Top Matching Results

Occasionally Search.com will highlight specialized results that are based on the context of your query. Examples of specialized results include specific links to news, images, or video.

Top Matching Results may highlight information from other Search.com pages, content from the CNET Network of sites, or third party content. The listings are based purely on relevance. Search.com does not receive payment for listings in this section but our partners that provide this data may get paid for listing these products.

Sponsored Links

This section contains paid listings which have been purchased by companies that want to have their sites appear for specific search terms and related content.

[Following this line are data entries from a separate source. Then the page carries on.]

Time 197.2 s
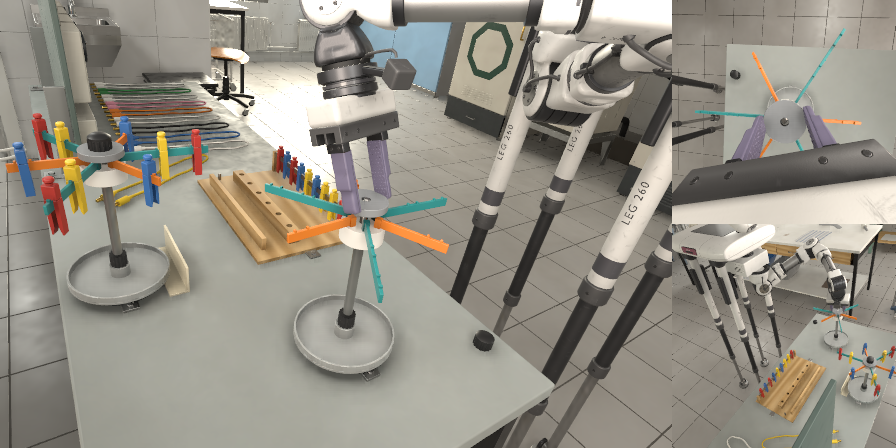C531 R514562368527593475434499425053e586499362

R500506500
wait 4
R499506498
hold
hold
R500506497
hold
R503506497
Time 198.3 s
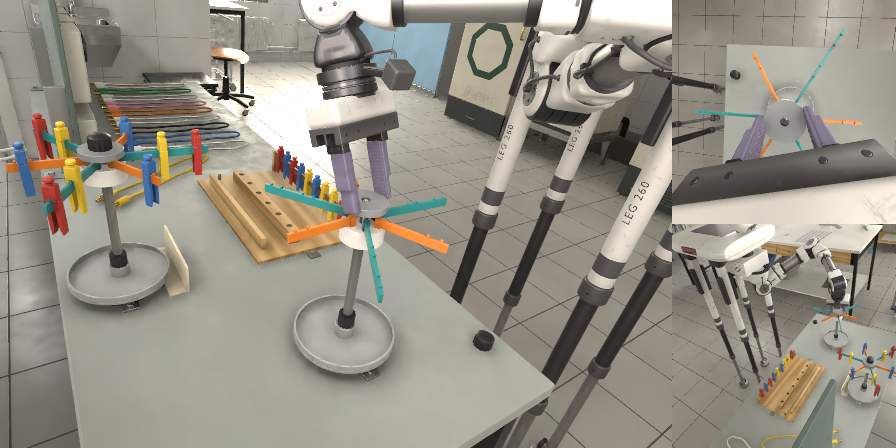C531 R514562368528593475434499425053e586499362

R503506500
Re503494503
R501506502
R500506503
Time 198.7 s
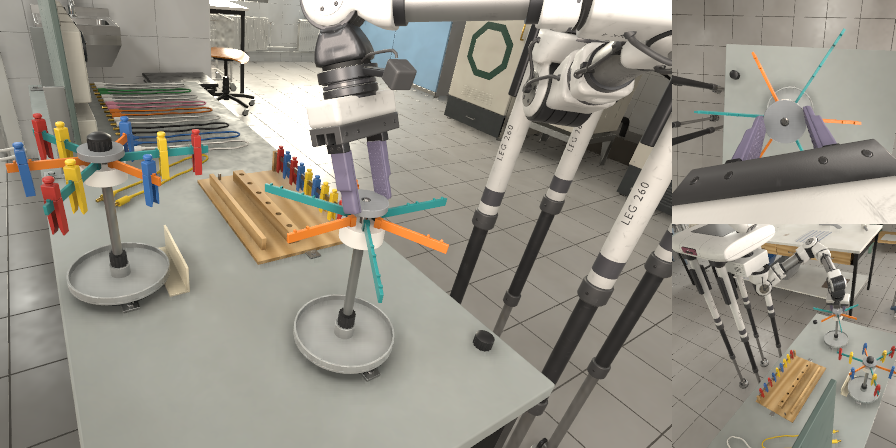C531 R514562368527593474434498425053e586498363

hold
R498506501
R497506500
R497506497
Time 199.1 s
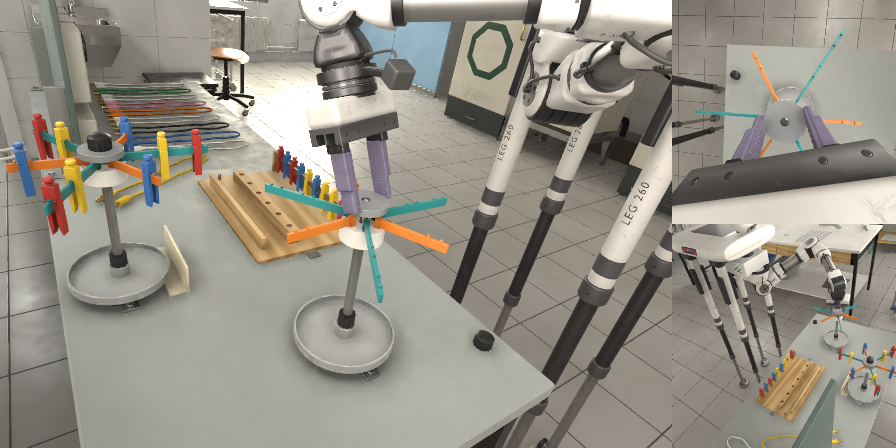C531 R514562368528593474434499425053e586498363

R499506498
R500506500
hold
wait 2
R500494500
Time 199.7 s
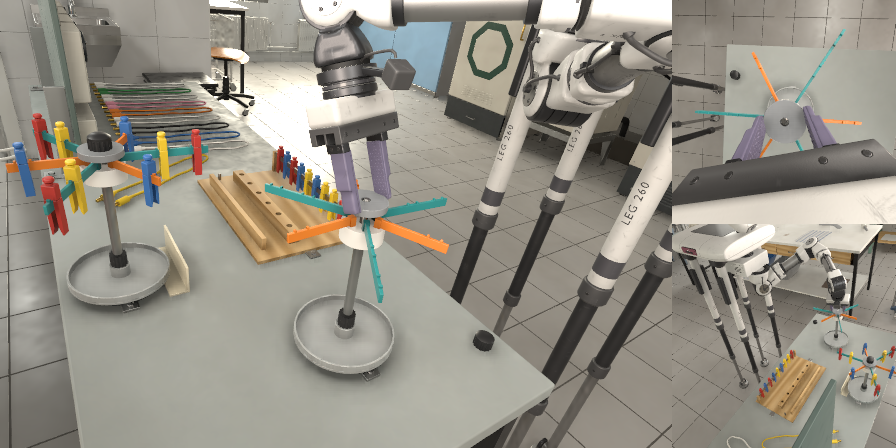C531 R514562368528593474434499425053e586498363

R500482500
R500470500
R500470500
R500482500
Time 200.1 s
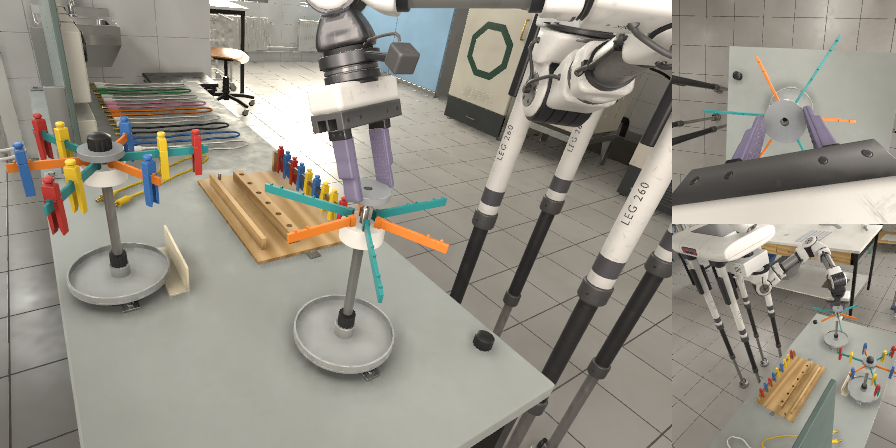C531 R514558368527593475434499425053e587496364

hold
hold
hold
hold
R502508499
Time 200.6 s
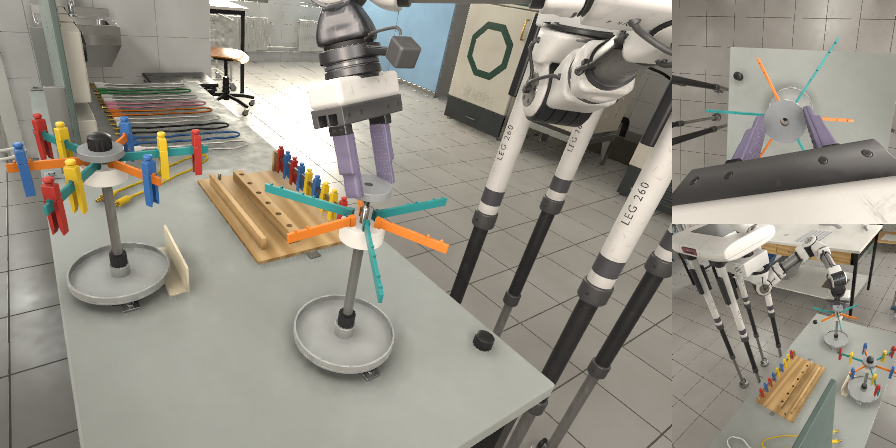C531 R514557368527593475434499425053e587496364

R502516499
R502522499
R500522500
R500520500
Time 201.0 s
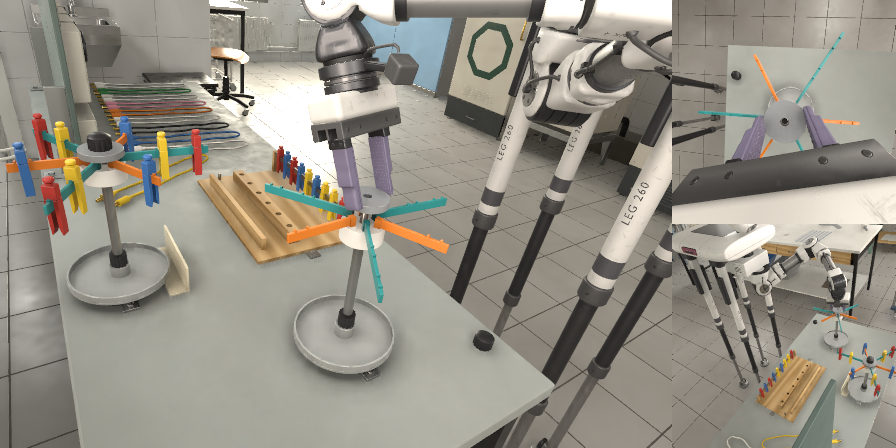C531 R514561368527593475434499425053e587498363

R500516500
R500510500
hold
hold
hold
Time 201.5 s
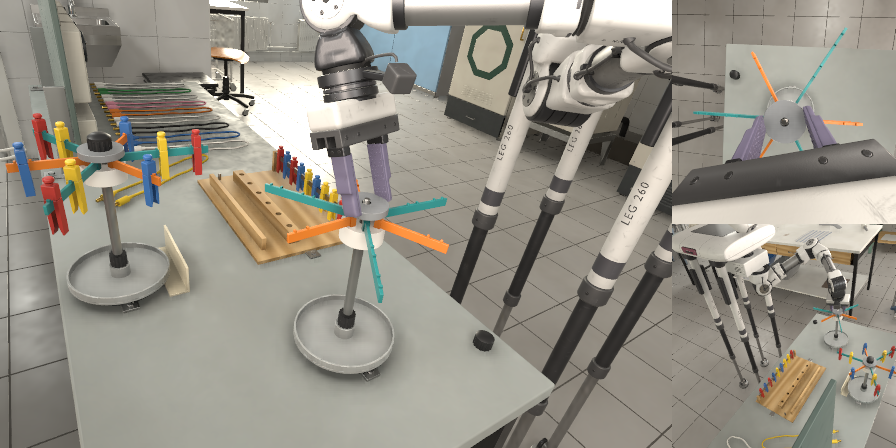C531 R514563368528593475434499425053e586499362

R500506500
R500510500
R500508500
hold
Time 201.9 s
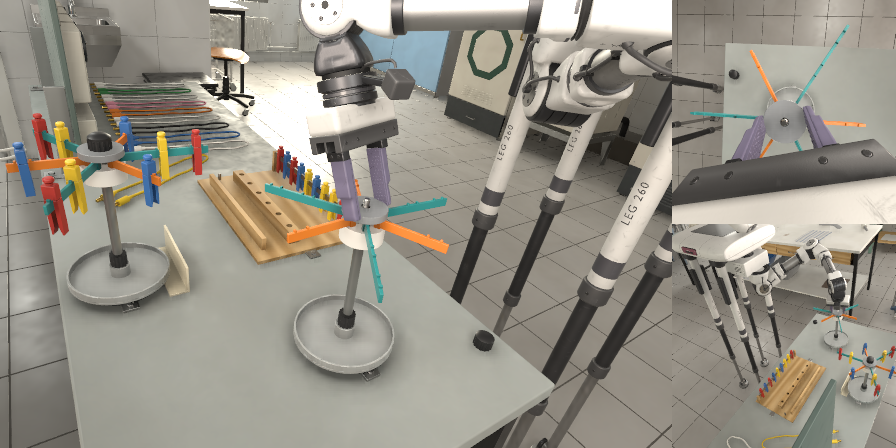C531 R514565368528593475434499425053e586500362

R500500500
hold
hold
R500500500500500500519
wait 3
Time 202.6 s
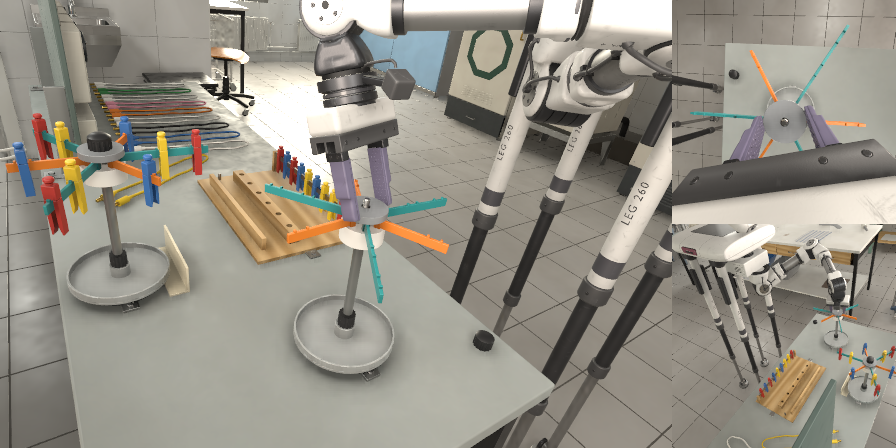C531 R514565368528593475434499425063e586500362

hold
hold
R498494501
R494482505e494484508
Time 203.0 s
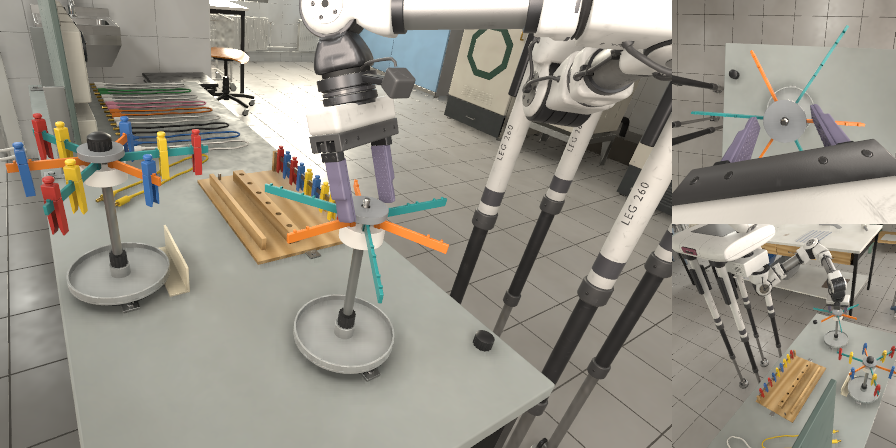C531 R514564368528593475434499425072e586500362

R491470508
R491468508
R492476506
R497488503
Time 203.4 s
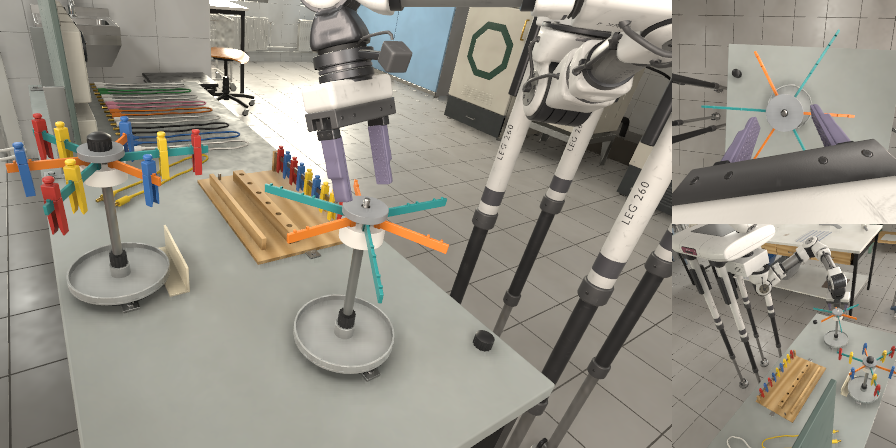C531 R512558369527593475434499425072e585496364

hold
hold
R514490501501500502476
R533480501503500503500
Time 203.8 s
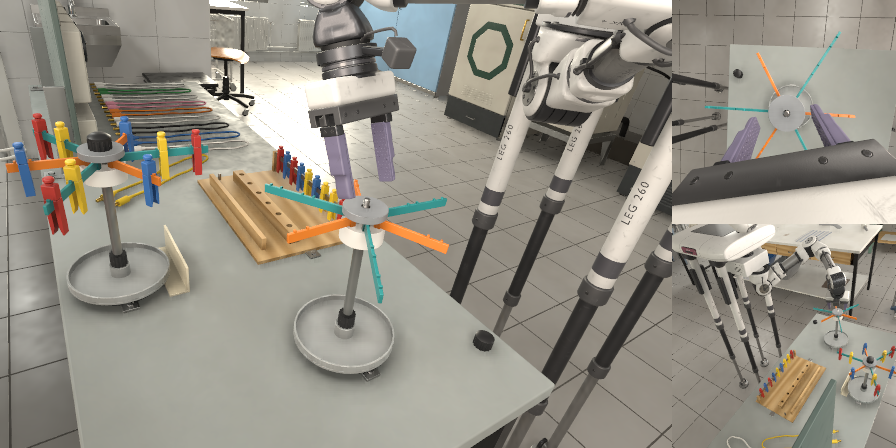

These listings are administered, sorted and maintained by a third party and are not endorsed by Search.com.

Search Results

Search.com sends your search query to several search engines at one time and integrates the results into one list which has been sorted by relevance using Search.com's proprietary algorithm. You can customize the list of search engines included in your metasearch from the preferences.

The search engines that are used in your metasearch may allow companies to pay to have their Web sites included within the results. To view the Paid Inclusion policy for a specific search engine, please visit their Web site. Search.com does not accept payment or share revenue with any search engine partner for listings in this section.